Jimmy Winchell - Gives You the Business EP (Priapus)
Oh, he gives you the business, for damn sure. 7 songs’ worth. All covers. All
performed on chintzy synthesizers. All recorded on a 4-track machine someone
probably salvaged from the bottom of some crusty, rusted out dumpster. All
essayed by a nasal atonal singer. Said singer gets as close to hitting the
proper notes as a mute karaoke singer with a cold would. If this description
whets your appetite, then you’re made of sterner stuff than my namby-pamby ass.
Four of these songs are staples on Classic Rock radio. In Connecticut, this
radio niche is an inescapable part of the social landscape, a lonely eyesore
stuck in the horizon like a spinach leaf dangling between the stained teeth of a
chronic smoker with gingivitis. If you’re like me, hearing the actual versions
of “Have a Cigar” or “Jet Airliner” or “Low Spark of High Heeled Boys” (which I
hadn’t actually heard until this disc, and Lord, thank you for keeping me
ignorant for so long) is enough of an earache. Why someone thought folks would
want to listen to ratty lo-fi versions of such songs done horribly wrong--so
wrong that they’re not even enjoyable as funny jokes, ha ha, we’re mocking the
songs with wit and panache by making them sound really bad--is beyond my meager
understandings of social mores and the serendipitous ways of the world.
For “My Story” (a Bo Diddley song), Jimmy gives up on singing to interpret the
lyrics in a spoken-word fashion. The song’s so simple that the low-budget
aesthetic stinking up this disc actually does the song some service. Except
that it’s nearly incomprehensible. And then that song’s smacking lips with
Billy Joel’s “Entertainer." On acoustic guitar. And Jimmy’s singing (or
whinging, if you prefer). Sounds like a broken-down country song. If Neil
Young were struck dumb, slipped a mickey, choked, slapped around, kicked in the
groin, and THEN handed a guitar and this song, it would still outshine this
sucker by a wide country mile, with enough room for a 50-acre farm.
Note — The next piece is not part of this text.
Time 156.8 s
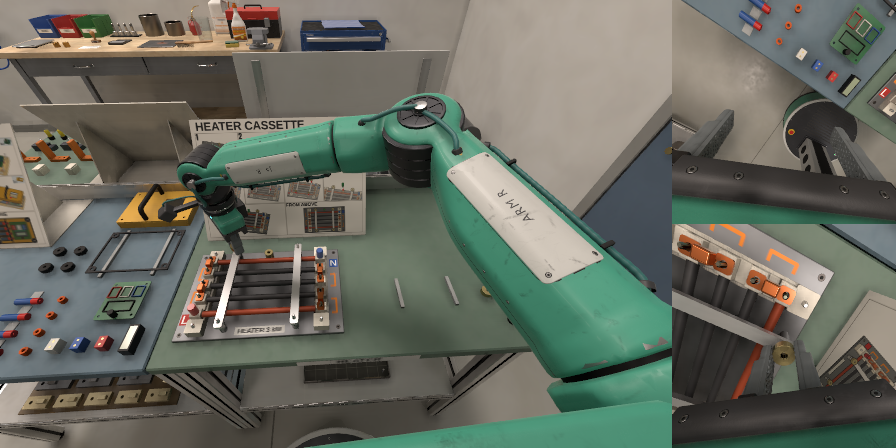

And then there are two more songs, by Joni Mitchell (“Free Man In Paris”) and
Joe Walsh (“Life’s Been Good”). There’s a brief glimmer in the final track,
where Jimmy tosses in a Big Star quote right at the end, and the melody is
plinked out xylophone-style on a synth. And, hell, Jimmy’s voice almost sounds
like Joe Walsh’s. But then, they throw in some cheesy crescendo with canned
trumpets. And it just falls flat, like the rest of this disc. It’s dull. It’s
mediocre.
That’s the thing irking me about this disc. It’s bland and boring. That’s a
worse crime than being outright terrible. I have plenty of records that sound
more inept, with singers that can’t carry a tune in a shopping cart, and
musicians playing instruments with the curly hairs dangling from their ass. If
Jimmy & Co. were performing original songs, I’d probably feel a bit more empathy
for the endeavor. (Something tells me Jimmy’s a member of Home, given this
record’s association with Screw Music Forever, the musical home of Home, a fine
group of musicians whose idea of fucking around is much more enjoyable.) But if
you’re going to bother recording and releasing half-assed cover songs like these,
and you’re going to spend money printing out glossy CD insert sheets and liner
notes and producing CDs, then you should fuck them up in spectacular fashion.
This is nothing more than an aural whoopie cushion. Making this a coaster would
be an insult to the glass, the table, the beverage in the glass, and other
reputable coasters all around the world.